Your doctor will take a blood sample to detect pregnancy hormones about two weeks after egg retrieval. If you’re pregnant, your doctor will refer you for prenatal care. If you’re not pregnant, you’ll stop taking progesterone and likely get your period in one to three days. If you don’t get your period or have unusual irregular bleeding, contact your doctor.
He or she may examine you to rule out an ectopic pregnancy. If you’re interested in attempting another cycle of in vitro fertilization, your doctor might suggest steps you can take to improve your chances of getting pregnant through in vitro fertilization.
The chances of giving birth to a healthy baby after using in vitro fertilization depend on various factors, including:

Maternal age. The younger you are, the more likely you are to get pregnant and give birth to a healthy baby using your own eggs during in vitro fertilization. Birth rates resulting from a cycle of in vitro fertilization are:
about 41 percent for women age 34 and younger
31 percent for women ages 35 to 37
22 percent for women ages 38 to 40
12 percent for women ages 41 to 42
5 percent for women older than ages 43 to 44
1 percent for women age 45 and older
Embryo status. The live birth rate is lower when frozen embryos are used instead of fresh embryos. The use of fresh or frozen sperm, however, hasn’t been shown to affect success rates.
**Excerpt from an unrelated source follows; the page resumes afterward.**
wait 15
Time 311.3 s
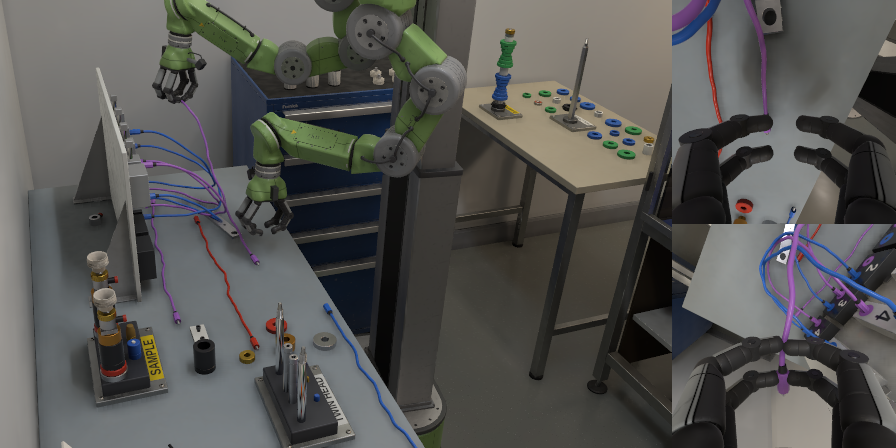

Reproductive history. Women who’ve previously given birth are more likely to be able to get pregnant using in vitro fertilization than are women who’ve never given birth. Success rates are lower for women who’ve previously used in vitro fertilization multiple times, but didn’t get pregnant.
Cause of infertility. Having a normal supply of eggs increases your chances of being able to get pregnant using in vitro fertilization. Women who have endometriosis are less likely to be able to get pregnant using in vitro fertilization than are women who have tubal damage or blockage.
Lifestyle factors. Women who smoke typically have fewer eggs retrieved during in vitro fertilization. Smoking can lower a woman’s chance of success using in vitro fertilization by 50 percent.